07. DO Keep User Experience (UX) in Mind
Just because you “can” do something, doesn’t mean you “should.” Keep the user in mind. Would this functionality be beneficial to THEM? Remember, your visitors don’t give a sh*t that your site is responsive. They may not even know what that means. For a little extra credit, check out Google’s 3 Things.
06. DON’T Clutter the Design
From garbage sidebars to multiple navigation planes, you’d be surprised how much of your website’s UI you can do without. It’s a painful process (trust us, we know), but try to remove HALF of everything on a given page. Then, remove HALF of what remains. That’ll keep you designs clean and clear.
05. DO Keep it Light and Fast-Loading
Even with 4G mobile networks covering most of Canada and the U.S., mobile devices are still far slower and bandwidth more expensive than desktop. You need to keep your responsive site as light as possible. Keep in mind, the biggest problem with responsive is that it’s not (yet) adaptive. In other words, that giant background image on your home page is the same if I’m viewing it on my 35-inch HD desktop display as on my tiny iPhone 5. A truly optimized asset is an asset never downloaded.
04. DON’T Use Tiny Links
A mouse was DESIGNED for great granular control and a finger is a pretty horrible pointing device. Keep your line-height at least 1.4 and your body font size at least 16px. Buttons and navigation links should also have at least 8 pixels of padding and 15px of margin around them, for those of us with fat fingers.
03. DO Test, Test, Test
Designing a mobile site requires prioritization. The only way to prioritize is by measuring and testing your design to ensure they support these critical tasks. Look into User Experience testing for real-world tests on your designs while still on a staging server. One of my favorites is UserTesting.com. They also have a free trial version called “Peek” for those of you a little apprehensive about UX testing.

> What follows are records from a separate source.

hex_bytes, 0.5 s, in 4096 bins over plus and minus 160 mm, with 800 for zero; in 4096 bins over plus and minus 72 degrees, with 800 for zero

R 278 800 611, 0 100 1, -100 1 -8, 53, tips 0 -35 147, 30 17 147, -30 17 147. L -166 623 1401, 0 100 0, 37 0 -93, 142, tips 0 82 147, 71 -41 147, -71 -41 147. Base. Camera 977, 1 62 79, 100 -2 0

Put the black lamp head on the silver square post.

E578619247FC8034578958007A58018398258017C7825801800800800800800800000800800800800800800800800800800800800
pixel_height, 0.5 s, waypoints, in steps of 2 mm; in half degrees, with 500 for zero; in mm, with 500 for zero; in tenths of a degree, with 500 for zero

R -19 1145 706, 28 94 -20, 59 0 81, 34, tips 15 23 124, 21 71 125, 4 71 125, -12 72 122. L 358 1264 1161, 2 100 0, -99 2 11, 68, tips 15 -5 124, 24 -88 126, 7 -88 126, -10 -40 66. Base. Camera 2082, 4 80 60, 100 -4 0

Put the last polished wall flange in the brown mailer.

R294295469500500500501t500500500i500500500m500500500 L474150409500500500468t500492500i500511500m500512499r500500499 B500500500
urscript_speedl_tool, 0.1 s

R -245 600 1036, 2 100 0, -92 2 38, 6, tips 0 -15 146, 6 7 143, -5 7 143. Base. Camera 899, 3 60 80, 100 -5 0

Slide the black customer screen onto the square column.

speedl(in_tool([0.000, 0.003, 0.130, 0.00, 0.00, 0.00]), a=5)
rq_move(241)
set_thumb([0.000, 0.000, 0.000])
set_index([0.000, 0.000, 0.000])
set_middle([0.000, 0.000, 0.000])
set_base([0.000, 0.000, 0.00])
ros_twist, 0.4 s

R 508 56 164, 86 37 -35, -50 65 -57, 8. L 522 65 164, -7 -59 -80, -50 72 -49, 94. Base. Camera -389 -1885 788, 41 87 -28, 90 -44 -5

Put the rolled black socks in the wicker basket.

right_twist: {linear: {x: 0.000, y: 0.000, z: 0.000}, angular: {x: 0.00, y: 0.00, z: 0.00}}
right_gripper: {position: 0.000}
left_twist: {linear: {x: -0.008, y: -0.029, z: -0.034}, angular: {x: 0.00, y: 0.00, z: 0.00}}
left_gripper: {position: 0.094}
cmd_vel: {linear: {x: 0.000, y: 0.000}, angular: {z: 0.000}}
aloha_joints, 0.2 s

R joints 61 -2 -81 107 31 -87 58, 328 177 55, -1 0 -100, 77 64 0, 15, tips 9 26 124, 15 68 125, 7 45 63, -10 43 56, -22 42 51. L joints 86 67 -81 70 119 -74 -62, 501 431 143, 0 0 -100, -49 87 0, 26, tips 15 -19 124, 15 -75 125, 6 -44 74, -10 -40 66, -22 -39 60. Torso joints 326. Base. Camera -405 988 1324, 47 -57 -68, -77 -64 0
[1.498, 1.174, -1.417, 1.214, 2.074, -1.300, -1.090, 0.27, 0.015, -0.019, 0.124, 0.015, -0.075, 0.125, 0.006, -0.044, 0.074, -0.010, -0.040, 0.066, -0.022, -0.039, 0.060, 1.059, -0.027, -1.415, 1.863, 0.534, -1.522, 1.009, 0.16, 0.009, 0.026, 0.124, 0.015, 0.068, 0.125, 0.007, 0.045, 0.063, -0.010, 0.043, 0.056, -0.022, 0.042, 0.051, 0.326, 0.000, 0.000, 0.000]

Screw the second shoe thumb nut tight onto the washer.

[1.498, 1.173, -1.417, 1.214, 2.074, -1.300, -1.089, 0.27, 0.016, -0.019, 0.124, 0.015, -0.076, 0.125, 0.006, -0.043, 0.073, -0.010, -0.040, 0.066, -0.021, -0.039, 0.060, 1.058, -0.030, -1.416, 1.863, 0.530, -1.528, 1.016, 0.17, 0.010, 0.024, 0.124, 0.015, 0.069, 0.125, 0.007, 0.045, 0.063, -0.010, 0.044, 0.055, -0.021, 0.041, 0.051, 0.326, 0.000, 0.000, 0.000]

02. DON’T “Build the Lily”
Something as beautiful as a Lily doesn’t need to be recreated. Try to adhere to certain design conventions whenever possible. That’s what people are used to seeing and interacting with. Google, for one, came up with their own UI design convention they named “Material Design.” Not that “Material Design” is the end-all and be-all. Just stick to the classics, unless you’ve got a really good reason to depart from those conventions. Even then, remember, the Lily was perfect before you tried to improve it.
01. DO Design “Mobile-First”
We’ve mentioned this before, but I think it bears mentioning again. Don’t start designing your new mobile-friendly site for desktop and then try and cram it into a mobile device. You need to do it in reverse, ergo, “mobile-first.” Start by designing a full-featured responsive website for mobile and then scale it UP for tablets, netbooks, and desktops. As you move up, your images could get larger (loads a separate, larger image src), your page could get a little heavier (if it must), and your navigation could return to something a bit more “mouse-friendly.”